Very Slow directory / file deletions from shell

cmorgan

Cadet
Joined
Oct 29, 2019
Messages
9
FreeNAS 11.3-U4.1
8TB pool (2x8TB hdd)
8GB ram
zfs dedupe disabled
lz4 enabled

I've had a stuck timemachine and decided to wipe out the sparse bundle. Tried from the Mac and it hung. Aborted and now I'm using the web interface with the shell and its very very slow to delete 1.1TB of data in only 390k files.
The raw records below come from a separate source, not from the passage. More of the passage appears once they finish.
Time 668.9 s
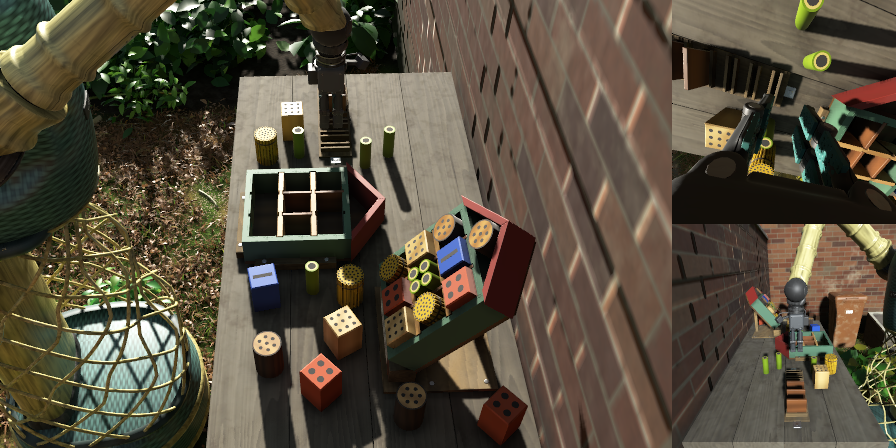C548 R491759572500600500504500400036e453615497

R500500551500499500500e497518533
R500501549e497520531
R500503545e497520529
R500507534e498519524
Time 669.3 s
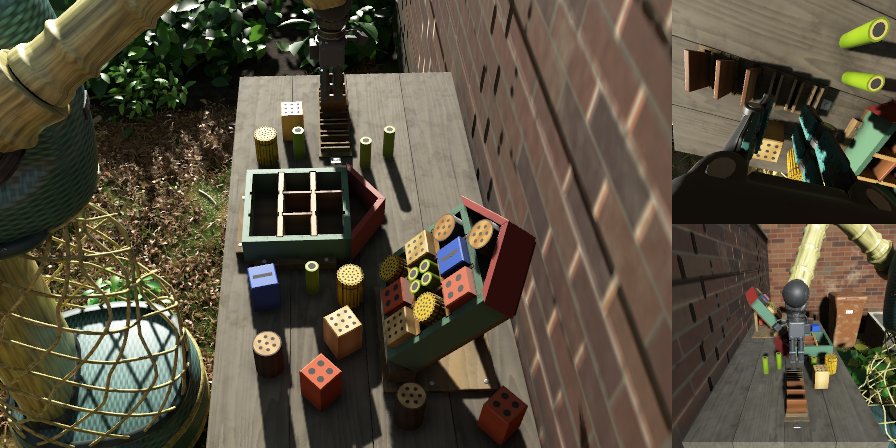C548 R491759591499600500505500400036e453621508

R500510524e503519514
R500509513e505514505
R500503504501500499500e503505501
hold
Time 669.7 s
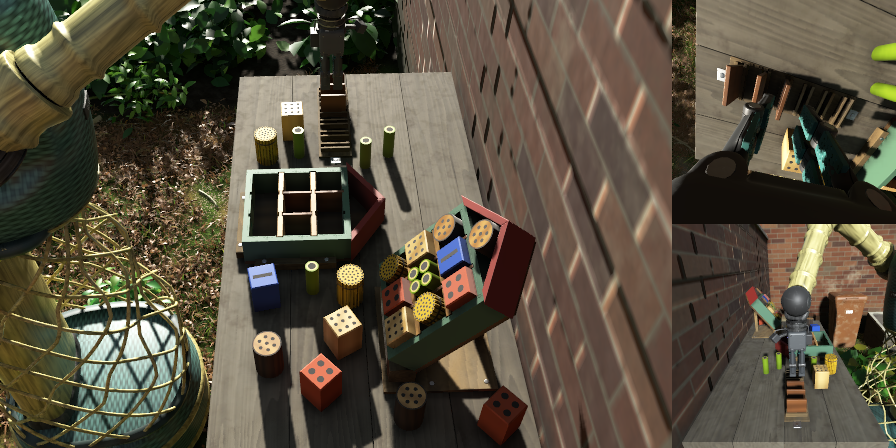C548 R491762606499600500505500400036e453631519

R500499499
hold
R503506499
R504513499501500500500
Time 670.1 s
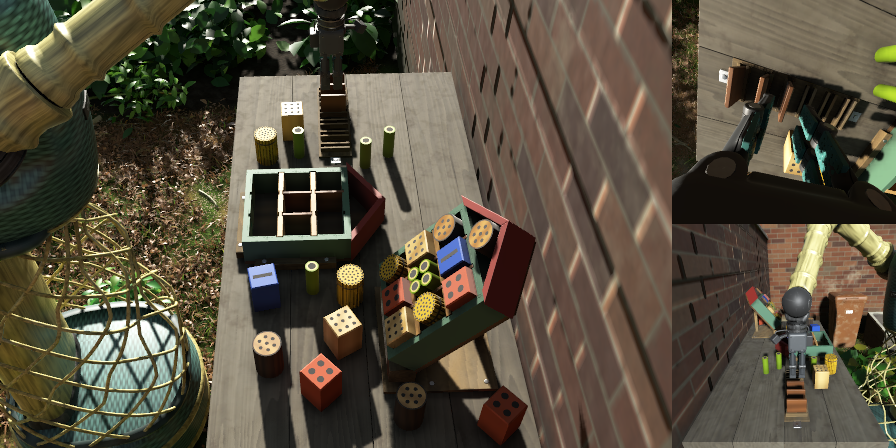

zpool scrub didn't report anything

Is it normal to take tens of minutes to remote 1.1TB of data? I figured zfs would be able to delete almost any amount of data in almost no time at all...

What could be going on?
 

cmorgan

Cadet
Joined
Oct 29, 2019
Messages
9
Also, it does look like the zpool scrub is in progress now but it wasn't the first time I tried 'rm -rf ./directory'

It's about 4.8% complete, 4.5 hours to go.
 

cmorgan

Cadet
Joined
Oct 29, 2019
Messages
9
Alright, so the scrub was certainly slowing it down, paused that via 'zpool scrub -p main_pool' but its still terribly slow to delete:

root@freenas[/mnt/main_pool/cmorgan]# du -sch timemachine
1.0T timemachine
1.0T total
root@freenas[/mnt/main_pool/cmorgan]# du -sch timemachine
996G timemachine
996G total
root@freenas[/mnt/main_pool/cmorgan]# du -sch timemachine
995G timemachine
995G total
root@freenas[/mnt/main_pool/cmorgan]#
root@freenas[/mnt/main_pool/cmorgan]# du -sch timemachine
985G timemachine
985G total
root@freenas[/mnt/main_pool/cmorgan]# du -sch timemachine
985G timemachine
985G total
root@freenas[/mnt/main_pool/cmorgan]# du

Each one of the is maybe a few minutes apart.
 

joeschmuck

Old Man
Moderator
Joined
May 28, 2011
Messages
10,994
I've had some slow deletions before and it sucks when it happens. So a few things... Reboot FreeNAS (power off the system). Try to delete the files again. Do you have any VM's/Jauls/Docker running? Stop them. You have 8GB RAM, not much and I'm thinking you are possibly running a SMART Log Test on your drives or running VMs and running out of RAM so there is a log of caching going on. When you type top can you see any other items using the hard drives? Are you using laptop hard drives which are known to be slow. Maybe a better description of your system is also in order. But your hardware may be substandard and you might just need to wait for the files to delete.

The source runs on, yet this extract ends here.